La marinière est le symbole d’une décontraction n’excluant pas l’élégance. De ses fragrances iodées émanent une légèreté estivale dont se sont emparés les plus grands créateurs qui exhibèrent ses rayures le long de prestigieux podiums. Mais cette réussite ne fut en rien acquise d’avance, cette pièce incontournable eut à franchir de nombreux obstacles en rapport avec ses origines sulfureuses avant de trôner dans les vestiaires du monde entier. Récit d’une success story bariolée.
La marinière reste irrémédiablement liée aux rayures qui strient son corps ; Ce sont ces rayures, initialement frappées du sceau de l’infamie, qui lui apportèrent succès et reconnaissance. Car entre le Moyen Âge et le début du 20 ème siècle les rayures marquèrent les marginaux de tous poils d’un emblème diabolique : prostituées, saltimbanques, bourreaux, hérétiques, puis bagnards, ou domestiques, mieux valait ne pas croiser ses détenteurs. Pas étonnant que les simples matelots durent en porter pour mieux afficher leur basse condition, et selon un usage strict et parfaitement réglementé qui plus est!

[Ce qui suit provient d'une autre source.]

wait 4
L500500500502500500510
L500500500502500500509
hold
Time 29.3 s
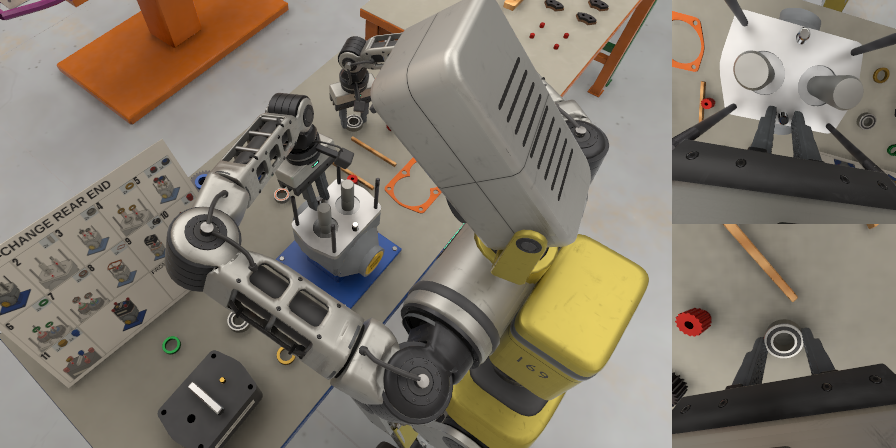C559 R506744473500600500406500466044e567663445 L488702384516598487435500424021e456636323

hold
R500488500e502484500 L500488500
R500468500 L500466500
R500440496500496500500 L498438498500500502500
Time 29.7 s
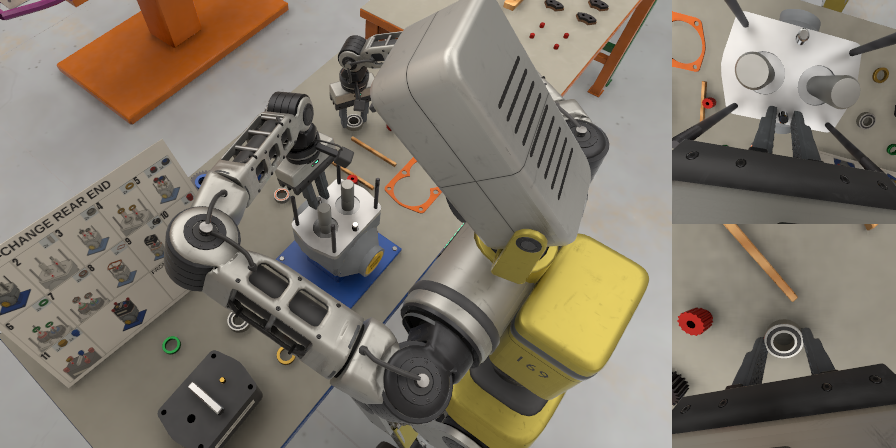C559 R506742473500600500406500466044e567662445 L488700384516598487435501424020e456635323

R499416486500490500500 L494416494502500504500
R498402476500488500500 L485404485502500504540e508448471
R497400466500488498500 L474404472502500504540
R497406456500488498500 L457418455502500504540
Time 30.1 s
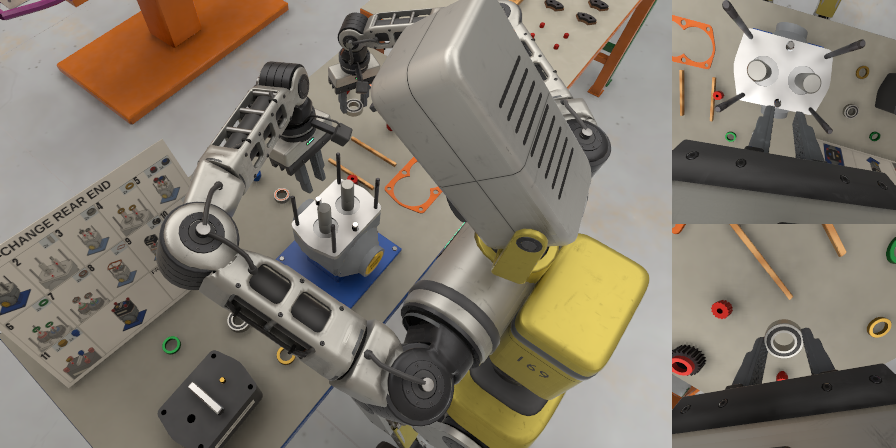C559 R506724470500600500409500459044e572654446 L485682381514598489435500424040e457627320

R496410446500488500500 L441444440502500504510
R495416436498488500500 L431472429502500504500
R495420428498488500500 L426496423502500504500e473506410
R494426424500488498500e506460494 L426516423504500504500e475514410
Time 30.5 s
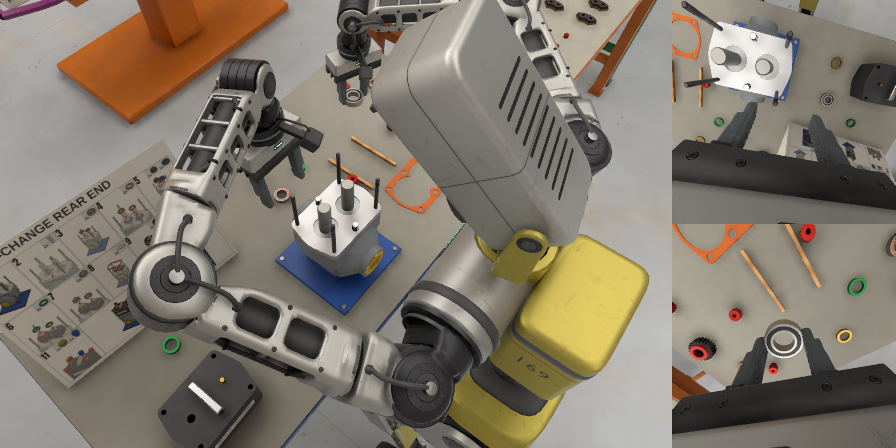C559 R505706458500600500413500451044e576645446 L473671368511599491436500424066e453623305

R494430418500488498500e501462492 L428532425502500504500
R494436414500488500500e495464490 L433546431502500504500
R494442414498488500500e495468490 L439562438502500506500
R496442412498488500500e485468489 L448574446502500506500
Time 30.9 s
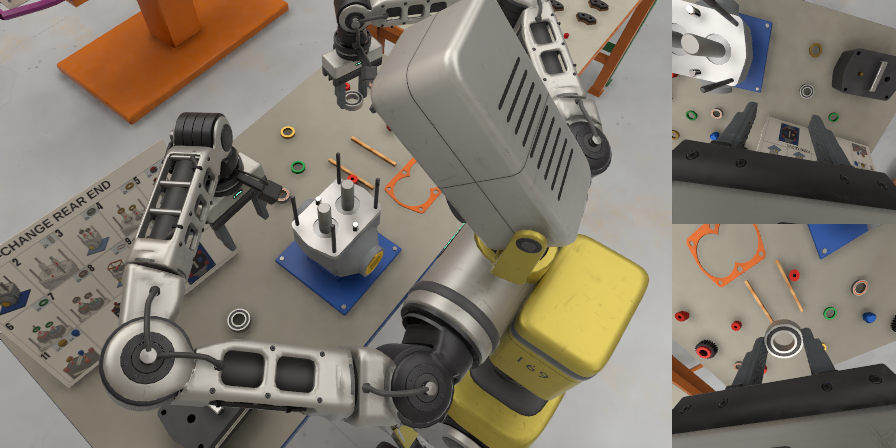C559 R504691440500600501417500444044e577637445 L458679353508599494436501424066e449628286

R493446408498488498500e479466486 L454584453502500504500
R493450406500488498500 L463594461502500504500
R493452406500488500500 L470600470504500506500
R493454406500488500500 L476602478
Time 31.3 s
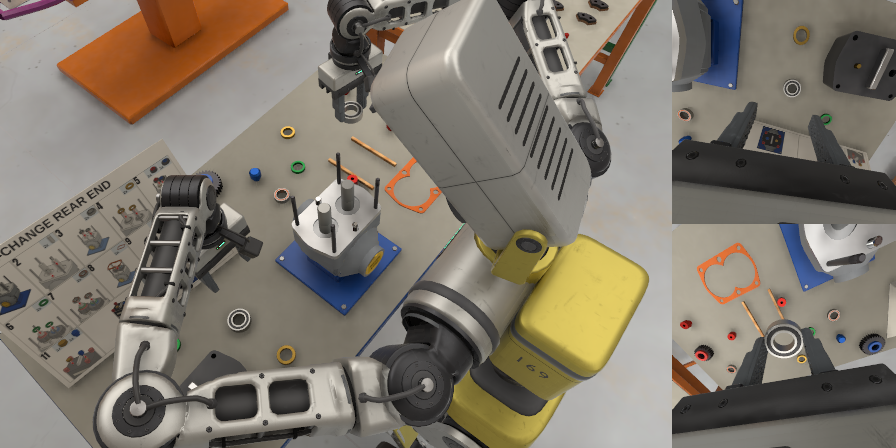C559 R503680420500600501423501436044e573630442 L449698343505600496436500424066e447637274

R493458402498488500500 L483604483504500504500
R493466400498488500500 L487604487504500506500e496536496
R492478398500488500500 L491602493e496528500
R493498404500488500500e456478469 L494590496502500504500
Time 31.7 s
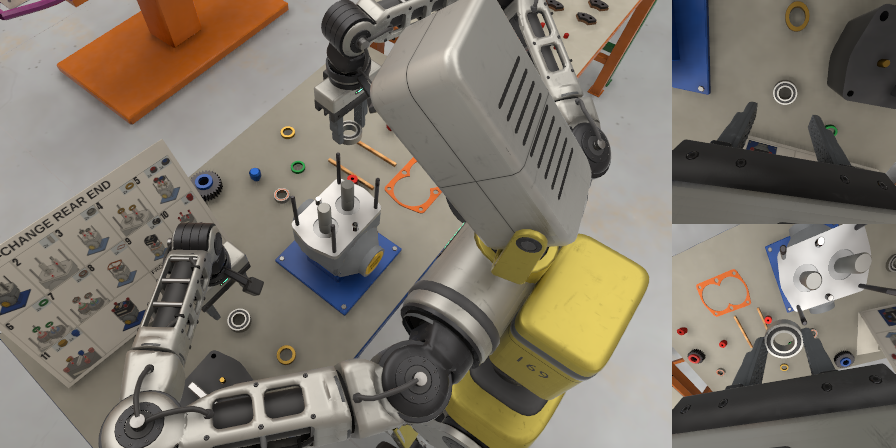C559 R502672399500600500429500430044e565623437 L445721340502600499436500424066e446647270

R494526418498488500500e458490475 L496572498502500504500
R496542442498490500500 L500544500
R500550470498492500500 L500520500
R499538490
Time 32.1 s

Jean-Antoine Watteau, Mezettin (1717-1719)
Mais alors que le 19ème siècle se finissait, un phénomène nouveau émergea sous l'impulsion de la bourgeoisie : celui des vacances en bord de mer. Les médecins de l’époque recommandaient alors ces escapades aux bienfaits incomparables (le fameux air marin) dont beaucoup d’écrivains narrèrent le déroulement. La mer acquit soudain ses lettres de noblesse, offrant aux rayures l’occasion de s’associer à ses bénéfices en terme d'image. A partir de ce moment les maillots, les serviettes, et les cabanes de plage se zébrèrent sans complexes. Les rayures sortaient de leur territoire infernal pour la première fois en accompagnant le grand monde.
Claude Monet, Sur la Plage à Trouville (1871)

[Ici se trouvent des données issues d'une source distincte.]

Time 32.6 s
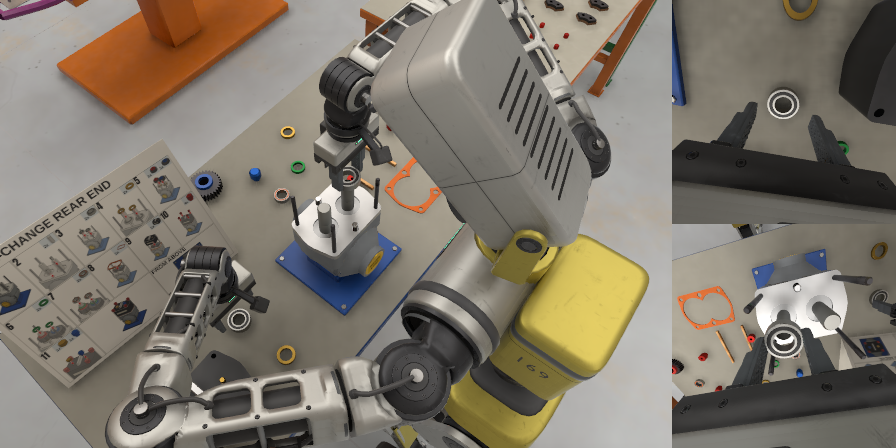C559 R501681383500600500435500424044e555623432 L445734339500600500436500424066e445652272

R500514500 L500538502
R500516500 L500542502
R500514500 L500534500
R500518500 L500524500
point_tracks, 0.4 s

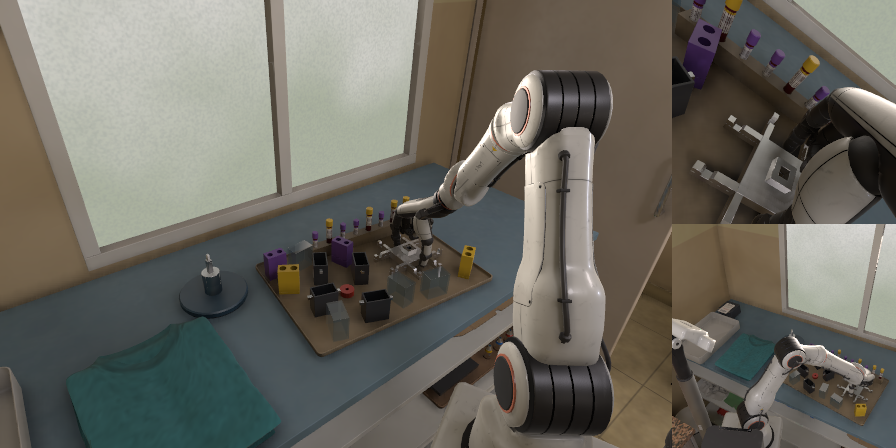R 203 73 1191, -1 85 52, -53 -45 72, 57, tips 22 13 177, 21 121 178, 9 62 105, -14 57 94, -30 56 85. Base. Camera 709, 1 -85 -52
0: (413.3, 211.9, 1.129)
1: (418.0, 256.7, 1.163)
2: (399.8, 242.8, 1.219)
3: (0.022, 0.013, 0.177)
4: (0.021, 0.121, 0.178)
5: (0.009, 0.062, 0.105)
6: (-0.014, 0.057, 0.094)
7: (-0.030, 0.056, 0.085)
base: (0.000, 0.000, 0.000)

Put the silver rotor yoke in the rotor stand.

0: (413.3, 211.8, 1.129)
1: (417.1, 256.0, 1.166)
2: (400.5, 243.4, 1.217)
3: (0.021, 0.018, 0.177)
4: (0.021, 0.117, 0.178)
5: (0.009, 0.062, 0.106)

Une jeune styliste consciente de cet engouement osa détourner ce symbole cantonné aux plages normandes pour le transposer dans les milieux aristocratiques et fortunés. Son nom ? Coco Chanel. Ambitionnant de proposer une alternative au costume de bain, cette dernière s’inspira des marins de Deauville, ville où elle tint une luxueuse boutique. Suivant le cours de la seine, la marinière remonta jusqu’à Paris où la belle époque lui réserva une place avant-gardiste. Grâce à elle, et suivant la réhabilitation partielle des rayures, la marinière s'extrait de son milieu pour rejoindre des armoires plus respectables.

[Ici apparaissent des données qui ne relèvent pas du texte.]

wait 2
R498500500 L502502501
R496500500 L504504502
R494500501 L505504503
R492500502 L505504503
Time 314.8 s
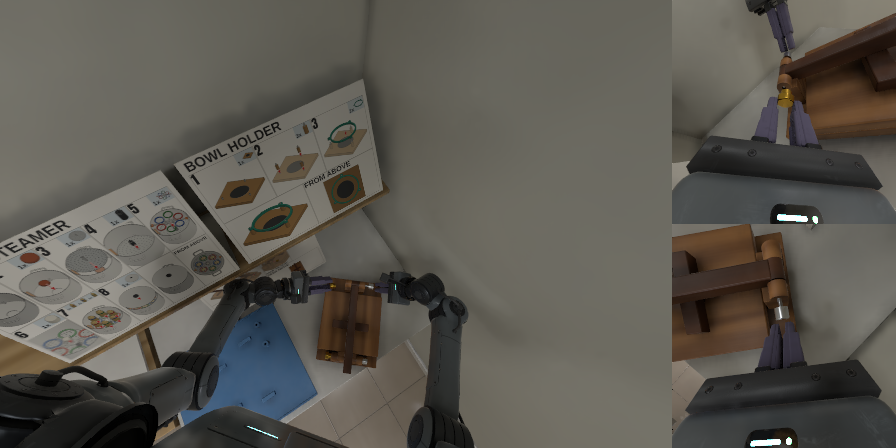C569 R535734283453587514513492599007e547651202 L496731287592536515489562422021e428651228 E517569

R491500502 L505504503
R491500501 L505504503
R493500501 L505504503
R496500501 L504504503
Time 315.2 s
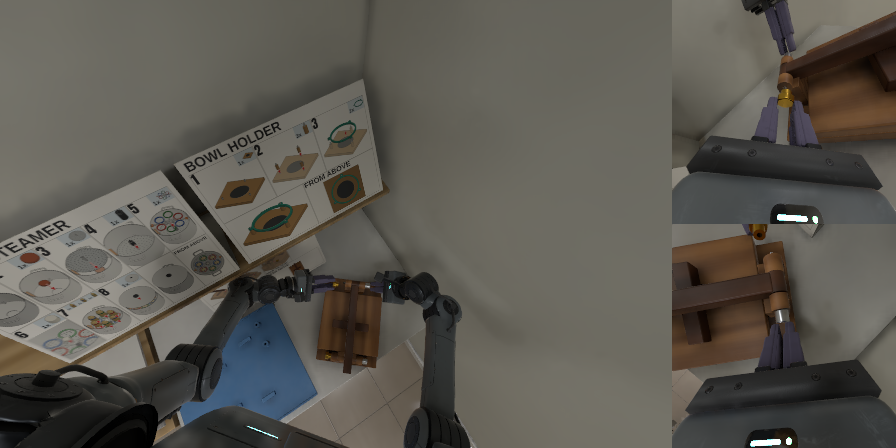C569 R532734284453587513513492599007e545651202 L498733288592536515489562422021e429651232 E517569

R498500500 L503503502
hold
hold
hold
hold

Symbole de l’émancipation féminine et d'une certaine marginalité, la marinière occupa fièrement la garde robe des icônes des 50’s qui installèrent durablement sa notoriété. Ses rayures recouvrirent soudain des bustes affichant fièrement leur anti-conformisme. James Dean, Picasso, Sagan ou encore Brigite Bardot, la rébellion s’affranchit à ce moment du sexe ; l’époque également. Jean Seberg accomplit d'ailleurs la réconciliation de Mars et Vénus en le portant avec le cheveu court dans A Bout de Souffle.
Au milieu des 80’s Jean-Paul Gaultier accentua cette ambivalence homme-femme en lançant la mode Boy Toy dont la marinière deviendra le blason. Moulée près du corps, celle-ci se dévirilise et annonce l’émergence d’un masculin de plus en plus féminin. Qu’importe l’époque, l’habit accompagne les avant-gardes en leur conférant ce statut si particulier et privilégié. Quant au marin, il semble bien loin du matelot du 19ème siècle!
Les 90’s consacreront les rayures en l’associant à la contre-culture : Kurt Cobain et Freddy Krueger se les accapareront en oubliant au passage le blanc d’origine. Une façon de conserver leur virilité ?
De nos jours, la marinière reste un habit dont l’aura féminine occulte le passé imbibé de la gnôle des flibustiers. En échangeant la leur, les hommes et les femmes échangèrent un peu de leur attributs. Les premiers atténuèrent leur virilité en arborant une innocence enfantine alors que les secondes s’en emparèrent en la jouant rock’n roll. La marinière une histoire de sexe?